Колея, которую Маэстро прокладывал все эти годы, оказалась столь глубокой, что труппе Русского балета успех сопутствовал даже в его отсутствие. Правда, не обошлось без досадного инцидента в день первого представления в брюссельском театре «Дела Монне». Эту сценическую площадку использовали в большинстве случаев для оперных, а не балетных спектаклей. Режиссер Григорьев с ужасом обнаружил, что колосники битком набиты декорациями. Он попытался объяснить своему местному коллеге, что в заявленном в программе «Триумфе Нептуна» девять сцен и, не имея определенного пространства на колосниках, смену декораций произвести невозможно.
Но тот наотрез отказался освободить пространство, и при первой же смене декораций задник застрял в колосниках. С. Л. Григорьев вспоминает: «…мне пришлось опускать занавес, чтобы освободить его оттуда, что продолжалось при каждой смене декорации. В результате балет шел бесконечно, и нет надобности говорить, что он провалился. Если мне когда-либо хотелось кого-то убить, то это был режиссер театра „Де ла Монне“!»
Остальные выступления были очень успешными — как в Бельгии, так и в Швейцарии, куда в начале июня перебралась труппа. В городе-курорте Монтрё, расположенном на берегу Женевского озера, артисты Русского балета приняли участие в традиционном «празднике нарциссов», а после этого направились в Париж, где вот-вот должен был начаться сезон в «Театре Сары Бернар». Дягилев уже ждал их там. Программки с великолепными иллюстрациями и фотографиями артистов обещали публике достойное продолжение праздника, который длился уже два десятилетия.

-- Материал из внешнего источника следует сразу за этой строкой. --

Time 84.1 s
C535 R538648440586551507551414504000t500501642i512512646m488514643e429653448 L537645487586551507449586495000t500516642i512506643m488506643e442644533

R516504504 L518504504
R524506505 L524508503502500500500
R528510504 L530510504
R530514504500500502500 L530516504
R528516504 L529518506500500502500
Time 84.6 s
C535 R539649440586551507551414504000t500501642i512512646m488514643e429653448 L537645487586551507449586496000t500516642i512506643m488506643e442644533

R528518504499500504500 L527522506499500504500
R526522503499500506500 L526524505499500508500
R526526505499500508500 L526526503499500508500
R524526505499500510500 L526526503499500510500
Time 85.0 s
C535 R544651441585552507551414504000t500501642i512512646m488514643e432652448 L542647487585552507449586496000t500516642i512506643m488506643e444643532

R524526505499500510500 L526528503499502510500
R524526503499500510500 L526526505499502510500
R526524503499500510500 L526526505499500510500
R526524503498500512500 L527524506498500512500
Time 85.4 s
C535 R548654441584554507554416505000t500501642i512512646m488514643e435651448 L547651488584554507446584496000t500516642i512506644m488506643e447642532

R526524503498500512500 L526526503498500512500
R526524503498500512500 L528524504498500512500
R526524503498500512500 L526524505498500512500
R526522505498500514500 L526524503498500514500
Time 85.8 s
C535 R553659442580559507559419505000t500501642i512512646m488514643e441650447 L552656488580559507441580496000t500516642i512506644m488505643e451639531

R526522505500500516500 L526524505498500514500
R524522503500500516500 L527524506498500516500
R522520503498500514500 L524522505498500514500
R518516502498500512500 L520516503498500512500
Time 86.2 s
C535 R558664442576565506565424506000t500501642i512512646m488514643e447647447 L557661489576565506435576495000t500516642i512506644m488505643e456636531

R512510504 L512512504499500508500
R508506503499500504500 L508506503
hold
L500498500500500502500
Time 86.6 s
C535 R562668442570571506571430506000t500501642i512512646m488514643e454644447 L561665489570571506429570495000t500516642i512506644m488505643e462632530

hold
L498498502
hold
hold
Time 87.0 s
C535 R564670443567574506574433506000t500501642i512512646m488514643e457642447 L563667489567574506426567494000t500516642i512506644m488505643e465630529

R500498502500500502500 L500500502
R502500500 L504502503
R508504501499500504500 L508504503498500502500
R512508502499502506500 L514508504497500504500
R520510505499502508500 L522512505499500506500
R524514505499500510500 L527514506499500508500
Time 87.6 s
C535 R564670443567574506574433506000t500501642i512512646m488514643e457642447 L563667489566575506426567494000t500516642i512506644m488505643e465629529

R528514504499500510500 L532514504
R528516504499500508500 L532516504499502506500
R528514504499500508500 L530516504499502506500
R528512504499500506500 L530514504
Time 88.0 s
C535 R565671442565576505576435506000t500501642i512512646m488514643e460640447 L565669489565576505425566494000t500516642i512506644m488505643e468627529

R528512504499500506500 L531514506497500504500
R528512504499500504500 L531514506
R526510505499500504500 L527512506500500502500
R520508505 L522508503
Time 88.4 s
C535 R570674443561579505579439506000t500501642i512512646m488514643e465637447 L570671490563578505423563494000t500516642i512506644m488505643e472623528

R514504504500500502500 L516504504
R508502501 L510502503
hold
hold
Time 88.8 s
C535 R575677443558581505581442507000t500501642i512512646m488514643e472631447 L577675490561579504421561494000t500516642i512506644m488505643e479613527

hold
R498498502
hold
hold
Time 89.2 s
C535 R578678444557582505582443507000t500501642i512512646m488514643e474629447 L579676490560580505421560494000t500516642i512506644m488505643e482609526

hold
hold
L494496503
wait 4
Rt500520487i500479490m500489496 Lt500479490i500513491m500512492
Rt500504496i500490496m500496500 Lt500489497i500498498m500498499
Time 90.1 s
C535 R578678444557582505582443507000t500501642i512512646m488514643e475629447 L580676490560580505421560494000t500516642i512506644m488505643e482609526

У сотрудников Дягилева создалось впечатление, что он совершенно отстранился от постановки «Оды». Сергей Павлович всем своим видом показывал: пусть Кохно справляется без его руководства! Дубок же, едва начав работу над новым балетом, понял, что идея его отнюдь не проста, и то и дело обращался к Маэстро за советом. Тот же, словно в назидание Борису, держался твердо и наотрез отказывался ему помогать, при этом добавлял полушутя, что Кохно должен сам найти нужное решение. Так продолжалось чуть ли не до самой премьеры. По признанию Т. Карсавиной, постановка, «великолепная во всех своих составных частях, проявляла печальные признаки того, что ее тянут в разных направлениях. В ней было не больше координации, чем в оркестре без дирижера. За пять дней до премьеры постановка всё еще представляла собой бесформенную массу не согласованных между собой частей. Музыка, декорации и танец не связывались в одно целое. И в этот момент Дягилев взял на себя бразды правления. Он всех загнал, но больше всех себя самого. Высококомпетентный во всех вопросах искусства, он в последний час свел воедино музыку, хореографию, освещение и даже руководил изготовлением костюмов…».
Карсавиной вторит Н. Набоков, подчеркивая, что накануне премьеры «предсказание Дягилева сбылось: телегу, именуемую „Ода“, тащили в разные стороны». Бедный Ника не имел никакого представления о том, что делает ревниво охранявший от «посторонних» свой замысел художник Павел Челищев или, например, как работает с артистами Леонид Мясин. Порой ему казалось, что каждый из создателей спектакля пытается потихоньку, втайне от других, реализовать свои самые дерзкие замыслы, убеждая себя в том, что странность сюжета освободит от ответственности.
И действительно, как ни старались Набоков и Кохно, сюжет был надуманным, не подходящим для балета. Он сводился к тому, что ожившая статуя Природы пытается продемонстрировать Студенту некие чудеса, которые его не удовлетворяют. Он хочет большего: увидеть празднество Красоты Природы, в котором мечтает и сам принять участие. Но вмешательство юноши разрушает гармонию, и Природа вновь превращается в статую.
Дягилев, осознав, что идею балета, да и то отчасти, воплощает лишь музыка, взялся задело со свойственной ему энергией, мгновенно переменившись до неузнаваемости. Он отдавал приказы, принимал решения, казался буквально вездесущим. Маэстро даже контролировал, как портные кроят и шьют костюмы. Разумеется, он присутствовал на всех оркестровых и хоровых репетициях, вместе со своими сотрудниками готовил реквизит и раскрашивал декорации. Когда же Сергей Павлович видел нерасторопность и лень рабочих сцены «Театра Сары Бернар», тут же начинал их подбадривать уговорами и поощрять деньгами. При этом Дягилев так никогда и не полюбил «Оду», но он был профессионалом высочайшего класса. И, по словам Тамары Карсавиной, «после дней и ночей лихорадочной работы, поощрения и тиранизирования занавес поднялся над удачным спектаклем» (впрочем, ее мнение относительно успеха постановки разделяли далеко не все).